All of this limits the use of complex ecosystem models for BL predictions, with many degrees of freedom and uncertainty in the ecosystem model parameter specification. This high level of uncertainty may lead to difficulties in understanding and interpreting the model predictions. Some attempts at the prediction of bioluminescence have been made in one-dimensional settings. The model describing the relationship between BL, light intensity, and phytoplankton concentration was proposed by Ondercin et al. (1995).

In many instances, reliable, data-assimilating 3D circulation numerical models are available. They represent realistically the advective–diffusive as well as other physical processes in a particular area of the ocean. How much of the BL variability can be explained by the advective–diffusive processes of the tracer model combined with the circulation model and available limited BL observations? It is clear that the full temporal and spatial variability in BL structure cannot be explained by advection and diffusion alone within a tracer model. Source and sink terms, representing biochemical interactions and mortality rates, should be added, especially for relatively long-term predictions. For all mentioned above, the objective of this study is limited to evaluation of short-term forecasts (2–3 days) of bioluminescence, using limited BL observations with the tracer model (for modeling of BL) combined with the output from a circulation model. Moreover, our research is focused on the utility of the simple tracer model over short timescales in inferring and predicting the location and intensity of the BL maximum.

This paper has the following structure: in section 2 we outline the hydrodynamic model along with the forcing and formulations; observational BL data used in this study are described in section 3; in section 4, we present the results of the BL predictability numerical experiments; and in section 5 a discussion of results is presented.

2. The hydrodynamic model

Bioluminescence predictability experiments were conducted by using tracer dynamics with velocities and diffusivities from the fine-resolution Innovative Coastal Ocean Observing Network (ICON) model (the frsICON model) of the Monterey Bay area.
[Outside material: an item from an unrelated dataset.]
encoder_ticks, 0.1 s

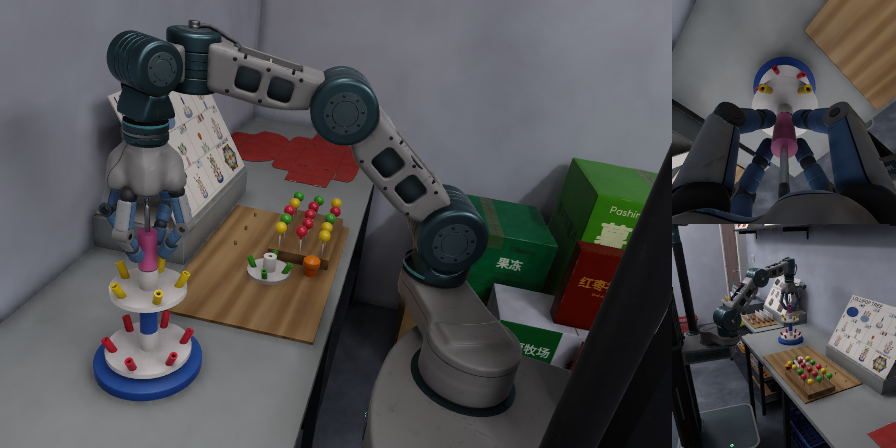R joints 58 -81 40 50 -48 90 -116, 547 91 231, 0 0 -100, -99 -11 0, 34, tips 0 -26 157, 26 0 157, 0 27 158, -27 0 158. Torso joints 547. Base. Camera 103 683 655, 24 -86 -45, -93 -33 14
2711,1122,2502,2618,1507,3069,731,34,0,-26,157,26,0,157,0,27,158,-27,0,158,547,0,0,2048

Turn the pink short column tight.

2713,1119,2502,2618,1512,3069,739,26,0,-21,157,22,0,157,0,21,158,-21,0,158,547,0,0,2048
The model domain and bathymetry are presented in Fig. 1. The model grid (not shown) has a variable resolution in the horizontal, with finer resolution (500–600 m) around the upwelling front in the northern part of the Monterey Bay telescoping to coarser resolution (1.5 km) in the outer portion of the domain. The model has 30 vertical sigma levels. A three-dimensional, sigma-coordinate version of the Blumberg and Mellor (1987) hydrodynamic model is used. This free-surface model is based on the primitive equations for momentum, salt, and heat. It uses the turbulence closure submodel developed by Mellor and Yamada, and the Smagorinsky formulation is used for horizontal mixing. Additional information on the model can be found in Blumberg and Mellor (1987). The frsICON model is forced with atmospheric products from 9-km-resolution U.S. Navy Coupled Ocean and Atmospheric Mesoscale Prediction System (COAMPS; Hodur 1997) model predictions. Also, the frsICON model assimilates HF radar-derived surface currents (e.g., Paduan and Rosenfeld 1996). On the open boundaries, the frsICON model is one-way coupled to a larger-scale ICON Monterey Bay model (Shulman et al. 2000, 2002), developed by the ICON project (sponsored by the National Oceanographic Partnership Program). The ICON model is also based on the Blumberg and Mellor model (explicit, sigma-coordinate version) and has a variable horizontal resolution of 1–4 km. [See a detailed description of the ICON model in Shulman et al. (2002).]

In a one-way coupling scheme, the sea surface height and velocity from the coarser-resolution ICON model are used to specify open boundary conditions for the finer-resolution frsICON model. For temperature and salinity, the advectional boundary condition was used on the frsICON open boundaries [see, e.g., Shulman et al. (2002) for details on advectional open boundary condition]. According to the advectional open boundary condition, the temperature and salinity values from the coarser-resolution ICON model are advected into the frsICON model domain in the case of inflow, and the internal (one grid inside) frsICON temperature and salinity are advected to the frsICON open boundary in the case of outflow.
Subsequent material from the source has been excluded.